Frederick looked like a pale, empty, incombustible husk, inside of which a great auto-da-fe had taken place. What a wild orgy salamander-like creatures must have been holding behind his sweaty forehead. Countless times, by the most different methods, Angele murdered Ingigerd and Ingigerd Angele. His father, the general, fought a pistol duel with Mr. Garry, Captain von Kessel acting as second and measuring the distance. Doctor Wilhelm kept rising again and again from beneath the raging chaos in his soul. Ten or twenty times he brought him a human embryo wrapped in paper, and said:

"To live is good. Not to live is better."

Hans Fuellenberg had to leave his hiding-place and join in the gruesome, grotesque dance to death. Sometimes it seemed as if a puff of burning air swept all these figures into an oven to destroy them forever.

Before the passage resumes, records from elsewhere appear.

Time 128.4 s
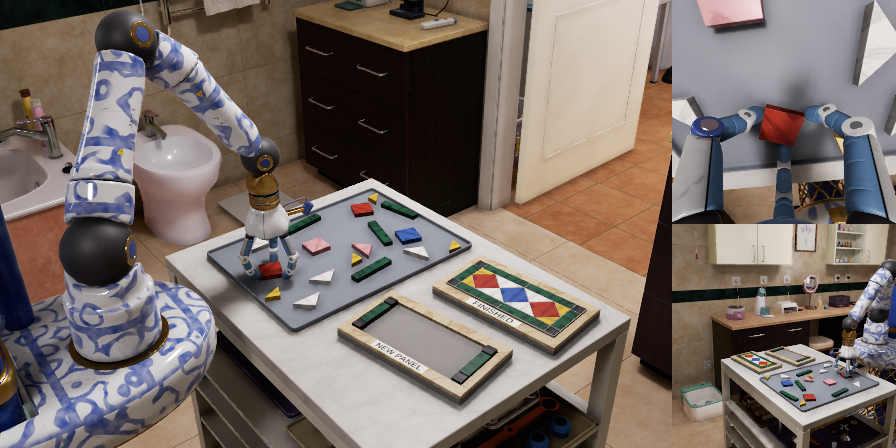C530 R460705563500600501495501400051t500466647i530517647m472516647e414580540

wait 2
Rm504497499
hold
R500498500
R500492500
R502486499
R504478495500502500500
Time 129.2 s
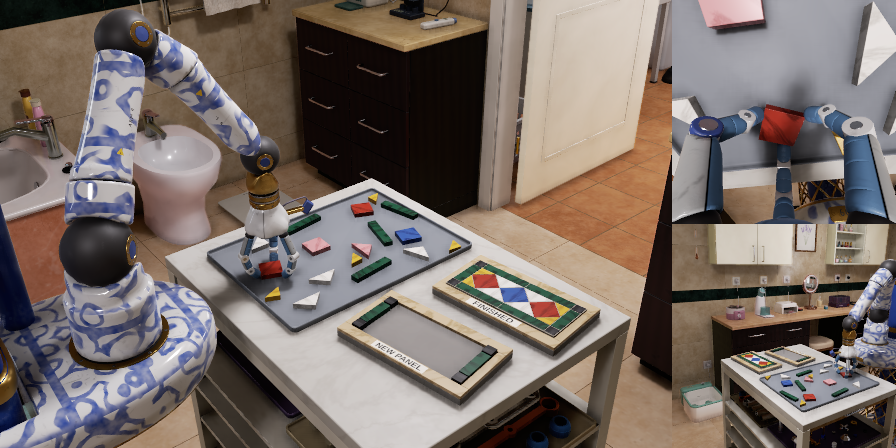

Something like the dizzy movement of the sea kept tossing up and down. He was carried aloft—his consciousness left him. He sank deep down—again his consciousness left him. He flew—he lost his sense of ponderosity. High on the crest of this cosmic, immaterial swell, he suffered constantly from nausea. In his lucid moments he said to himself:

"The ocean does not wish me to be saved. It kept me alive just to display the full extent of its powers and draw me down from my security."

He had dreams of tremendous cosmic proportions, showing he had images of a might and power far exceeding the sane, normal strength of conception, with no precedent for them in experience. Even when the life-boat with its small load of castaways, shrieking, praying, or unconscious, was dancing on the great broad swells of the heavy, mineral ocean, Frederick had had no such feeling of the microscopic minuteness of his personality.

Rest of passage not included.